The Chemours Company (/kɛˈmɔərz/, kem-ORZ), headquartered in Wilmington, Delaware, is an American chemical company. It was spun off from DuPont in July 2015. The company's primary products are refrigerants, titanium dioxide pigment, and industrial fluoropolymer resins. The company operates 28 major production facilities in 8 countries and serves approximately 2,400 customers in approximately 110 countries.

Chemours manufactures and sells chemicals under three divisions: Thermal & Specialized Solutions, which produces refrigerants, thermal management products, propellants, foam blowing agents, and specialty solvents including Freon; Titanium Technologies, which produces titanium dioxide; and Advanced Performance Materials which produces membranes, industrial resins, and coatings under the brand names Teflon, Viton, Nafion, ECCtreme ECA, and Krytox.

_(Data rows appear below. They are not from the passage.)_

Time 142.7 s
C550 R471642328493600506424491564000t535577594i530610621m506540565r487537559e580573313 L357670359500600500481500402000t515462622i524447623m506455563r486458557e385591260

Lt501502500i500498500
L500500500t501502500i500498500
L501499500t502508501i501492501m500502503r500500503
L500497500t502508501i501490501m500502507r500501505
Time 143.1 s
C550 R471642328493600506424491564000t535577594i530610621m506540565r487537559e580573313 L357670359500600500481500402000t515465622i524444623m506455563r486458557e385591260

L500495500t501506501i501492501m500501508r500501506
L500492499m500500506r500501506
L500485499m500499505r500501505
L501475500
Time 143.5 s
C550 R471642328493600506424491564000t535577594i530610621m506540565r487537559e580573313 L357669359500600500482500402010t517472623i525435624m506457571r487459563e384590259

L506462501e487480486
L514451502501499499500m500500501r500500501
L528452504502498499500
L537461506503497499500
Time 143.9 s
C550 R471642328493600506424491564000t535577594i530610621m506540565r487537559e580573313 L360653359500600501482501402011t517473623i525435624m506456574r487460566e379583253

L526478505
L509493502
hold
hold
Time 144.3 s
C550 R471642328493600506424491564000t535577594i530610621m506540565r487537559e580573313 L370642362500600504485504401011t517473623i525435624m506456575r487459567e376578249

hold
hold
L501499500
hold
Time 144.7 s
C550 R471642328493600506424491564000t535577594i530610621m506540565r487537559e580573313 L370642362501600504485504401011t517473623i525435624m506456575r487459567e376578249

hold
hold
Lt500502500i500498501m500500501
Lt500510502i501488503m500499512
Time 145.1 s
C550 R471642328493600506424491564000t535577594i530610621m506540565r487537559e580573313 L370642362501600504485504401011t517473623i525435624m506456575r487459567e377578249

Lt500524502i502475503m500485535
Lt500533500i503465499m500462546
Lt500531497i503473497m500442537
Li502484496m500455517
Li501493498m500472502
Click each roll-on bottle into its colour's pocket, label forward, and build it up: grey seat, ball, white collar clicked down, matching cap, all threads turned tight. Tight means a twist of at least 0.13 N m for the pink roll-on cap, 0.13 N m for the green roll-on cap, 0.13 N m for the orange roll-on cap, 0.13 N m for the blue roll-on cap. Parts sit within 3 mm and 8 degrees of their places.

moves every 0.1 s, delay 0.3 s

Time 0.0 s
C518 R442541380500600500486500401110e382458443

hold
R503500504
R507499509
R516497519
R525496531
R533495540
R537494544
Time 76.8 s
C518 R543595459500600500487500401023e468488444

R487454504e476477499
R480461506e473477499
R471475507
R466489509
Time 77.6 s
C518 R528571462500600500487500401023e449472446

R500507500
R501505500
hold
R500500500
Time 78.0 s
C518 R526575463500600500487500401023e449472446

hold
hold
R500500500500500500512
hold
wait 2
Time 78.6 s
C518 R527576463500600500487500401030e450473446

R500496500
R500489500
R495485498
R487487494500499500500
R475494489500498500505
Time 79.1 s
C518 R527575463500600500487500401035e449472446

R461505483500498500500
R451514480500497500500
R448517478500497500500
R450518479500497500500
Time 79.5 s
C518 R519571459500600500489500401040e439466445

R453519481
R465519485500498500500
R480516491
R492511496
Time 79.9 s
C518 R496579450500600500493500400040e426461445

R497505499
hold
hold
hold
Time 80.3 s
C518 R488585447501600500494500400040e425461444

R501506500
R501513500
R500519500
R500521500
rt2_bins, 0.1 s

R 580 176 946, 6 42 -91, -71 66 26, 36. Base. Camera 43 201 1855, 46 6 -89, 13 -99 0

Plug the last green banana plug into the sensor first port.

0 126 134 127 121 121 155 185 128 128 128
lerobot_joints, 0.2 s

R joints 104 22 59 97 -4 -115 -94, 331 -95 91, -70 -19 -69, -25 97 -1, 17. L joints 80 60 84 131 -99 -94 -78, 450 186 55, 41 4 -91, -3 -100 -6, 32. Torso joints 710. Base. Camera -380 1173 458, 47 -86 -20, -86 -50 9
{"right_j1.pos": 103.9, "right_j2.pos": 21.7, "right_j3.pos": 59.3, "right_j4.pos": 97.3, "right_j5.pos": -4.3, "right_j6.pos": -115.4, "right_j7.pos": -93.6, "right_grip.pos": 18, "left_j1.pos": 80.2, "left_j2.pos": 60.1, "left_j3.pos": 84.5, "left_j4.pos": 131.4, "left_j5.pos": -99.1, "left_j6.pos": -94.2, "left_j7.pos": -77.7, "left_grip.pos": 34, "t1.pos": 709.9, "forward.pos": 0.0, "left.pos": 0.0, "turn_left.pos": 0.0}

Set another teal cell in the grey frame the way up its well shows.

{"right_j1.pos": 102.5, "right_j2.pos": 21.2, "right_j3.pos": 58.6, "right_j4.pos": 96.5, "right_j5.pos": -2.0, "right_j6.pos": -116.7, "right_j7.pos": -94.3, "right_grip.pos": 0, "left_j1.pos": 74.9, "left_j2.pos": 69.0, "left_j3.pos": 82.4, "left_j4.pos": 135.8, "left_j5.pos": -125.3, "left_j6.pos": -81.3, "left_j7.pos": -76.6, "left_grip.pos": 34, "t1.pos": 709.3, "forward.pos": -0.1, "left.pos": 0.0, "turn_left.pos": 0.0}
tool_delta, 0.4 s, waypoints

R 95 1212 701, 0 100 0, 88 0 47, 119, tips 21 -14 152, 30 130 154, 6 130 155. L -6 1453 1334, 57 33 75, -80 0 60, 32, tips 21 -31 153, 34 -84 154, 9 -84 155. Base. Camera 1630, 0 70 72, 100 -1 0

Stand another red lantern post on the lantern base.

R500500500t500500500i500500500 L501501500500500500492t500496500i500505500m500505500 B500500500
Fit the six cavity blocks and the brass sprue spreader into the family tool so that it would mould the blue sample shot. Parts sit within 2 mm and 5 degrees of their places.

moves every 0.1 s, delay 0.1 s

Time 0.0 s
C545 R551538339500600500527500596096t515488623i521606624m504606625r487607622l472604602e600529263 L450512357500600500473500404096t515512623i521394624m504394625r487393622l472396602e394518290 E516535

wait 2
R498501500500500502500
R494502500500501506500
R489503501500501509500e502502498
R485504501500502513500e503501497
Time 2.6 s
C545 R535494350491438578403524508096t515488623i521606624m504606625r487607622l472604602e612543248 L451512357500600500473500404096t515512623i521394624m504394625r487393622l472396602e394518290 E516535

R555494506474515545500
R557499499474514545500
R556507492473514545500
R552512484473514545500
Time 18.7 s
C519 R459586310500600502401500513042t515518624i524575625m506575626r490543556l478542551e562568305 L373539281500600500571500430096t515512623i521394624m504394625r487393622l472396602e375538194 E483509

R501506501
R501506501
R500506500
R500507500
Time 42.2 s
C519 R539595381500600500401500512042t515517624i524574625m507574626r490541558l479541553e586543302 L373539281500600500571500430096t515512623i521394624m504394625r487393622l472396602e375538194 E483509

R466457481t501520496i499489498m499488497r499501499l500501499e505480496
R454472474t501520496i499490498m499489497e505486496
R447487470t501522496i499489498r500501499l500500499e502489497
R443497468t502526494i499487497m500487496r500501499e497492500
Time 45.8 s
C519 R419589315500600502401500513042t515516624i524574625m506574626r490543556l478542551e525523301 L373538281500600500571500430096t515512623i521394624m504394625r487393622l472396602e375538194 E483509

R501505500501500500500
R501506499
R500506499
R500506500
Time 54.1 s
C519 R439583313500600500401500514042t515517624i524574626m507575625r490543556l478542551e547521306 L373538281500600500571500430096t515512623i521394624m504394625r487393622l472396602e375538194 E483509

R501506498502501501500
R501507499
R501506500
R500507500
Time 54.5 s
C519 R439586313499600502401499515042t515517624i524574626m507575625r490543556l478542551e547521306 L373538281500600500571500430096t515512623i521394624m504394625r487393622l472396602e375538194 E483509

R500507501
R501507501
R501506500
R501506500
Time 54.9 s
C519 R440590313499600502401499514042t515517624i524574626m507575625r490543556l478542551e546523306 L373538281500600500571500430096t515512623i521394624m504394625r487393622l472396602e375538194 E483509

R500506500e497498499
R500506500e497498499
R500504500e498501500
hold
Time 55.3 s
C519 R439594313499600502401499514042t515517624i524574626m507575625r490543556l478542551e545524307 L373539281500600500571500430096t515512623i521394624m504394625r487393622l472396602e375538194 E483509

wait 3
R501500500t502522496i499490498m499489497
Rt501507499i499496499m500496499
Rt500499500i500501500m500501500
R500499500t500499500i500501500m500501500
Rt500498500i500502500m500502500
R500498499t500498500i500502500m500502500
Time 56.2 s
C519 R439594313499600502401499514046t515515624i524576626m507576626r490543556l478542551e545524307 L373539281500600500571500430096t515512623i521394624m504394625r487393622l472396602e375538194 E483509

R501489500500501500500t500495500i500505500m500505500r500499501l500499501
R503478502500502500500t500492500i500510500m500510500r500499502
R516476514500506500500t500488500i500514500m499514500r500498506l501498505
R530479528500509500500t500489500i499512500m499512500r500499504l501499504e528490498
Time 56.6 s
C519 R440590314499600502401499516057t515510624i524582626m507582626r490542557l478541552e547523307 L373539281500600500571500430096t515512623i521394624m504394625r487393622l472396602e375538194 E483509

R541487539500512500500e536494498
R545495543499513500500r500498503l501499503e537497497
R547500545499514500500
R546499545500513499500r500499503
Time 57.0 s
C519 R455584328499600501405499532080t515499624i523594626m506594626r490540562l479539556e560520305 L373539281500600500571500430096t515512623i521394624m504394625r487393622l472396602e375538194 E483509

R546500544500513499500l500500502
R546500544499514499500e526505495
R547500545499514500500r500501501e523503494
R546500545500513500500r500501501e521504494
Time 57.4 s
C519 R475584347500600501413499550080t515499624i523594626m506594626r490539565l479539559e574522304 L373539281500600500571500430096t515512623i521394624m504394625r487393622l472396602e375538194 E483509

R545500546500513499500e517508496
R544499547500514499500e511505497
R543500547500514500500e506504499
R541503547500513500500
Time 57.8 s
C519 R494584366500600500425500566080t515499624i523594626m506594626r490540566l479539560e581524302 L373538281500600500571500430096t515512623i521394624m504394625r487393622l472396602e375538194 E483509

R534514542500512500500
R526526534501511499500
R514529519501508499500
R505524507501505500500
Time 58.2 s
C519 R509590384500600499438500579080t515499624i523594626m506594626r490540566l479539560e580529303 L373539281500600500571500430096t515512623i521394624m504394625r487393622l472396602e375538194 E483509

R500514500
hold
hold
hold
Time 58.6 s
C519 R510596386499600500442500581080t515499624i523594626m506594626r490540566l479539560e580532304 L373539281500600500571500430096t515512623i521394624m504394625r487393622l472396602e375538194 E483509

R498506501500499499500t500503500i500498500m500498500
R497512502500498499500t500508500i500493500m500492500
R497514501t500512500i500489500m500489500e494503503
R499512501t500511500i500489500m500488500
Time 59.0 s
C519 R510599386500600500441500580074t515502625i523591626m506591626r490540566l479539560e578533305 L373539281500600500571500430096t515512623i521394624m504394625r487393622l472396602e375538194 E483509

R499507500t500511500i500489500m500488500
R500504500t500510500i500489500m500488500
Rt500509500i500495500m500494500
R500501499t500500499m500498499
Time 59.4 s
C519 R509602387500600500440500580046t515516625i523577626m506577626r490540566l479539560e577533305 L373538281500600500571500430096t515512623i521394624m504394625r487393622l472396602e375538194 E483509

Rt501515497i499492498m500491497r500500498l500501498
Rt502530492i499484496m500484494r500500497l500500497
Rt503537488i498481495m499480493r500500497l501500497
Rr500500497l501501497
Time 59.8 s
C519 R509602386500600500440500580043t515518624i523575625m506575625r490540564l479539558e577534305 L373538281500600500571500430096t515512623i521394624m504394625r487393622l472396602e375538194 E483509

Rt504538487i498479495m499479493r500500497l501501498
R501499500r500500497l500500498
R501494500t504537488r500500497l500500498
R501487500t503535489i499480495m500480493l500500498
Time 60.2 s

Chemours is ranked the 594th on the Fortune 500 and 1534th on the Forbes Global 2000.

The name of the company is a portmanteau of the words "chemical" and "Nemours", derived from E. I. du Pont de Nemours & Co., the company's former parent.

The company has faced fines and regulations from its contamination of air, water, and soil with PFAS.

==History==
On July 1, 2015, DuPont completed the corporate spin-off of Chemours, which began trading on the New York Stock Exchange.

Chemours assumed various liabilities arising from lawsuits against DuPont.

In February 2024, CEO Mark Newman, CFO Jonathan Lock, and Financial Controller Camela Wisel were placed on administrative leave by the board of directors due to delayed payments to some vendors to increase their bonuses, in violation of the company's standards for ethics.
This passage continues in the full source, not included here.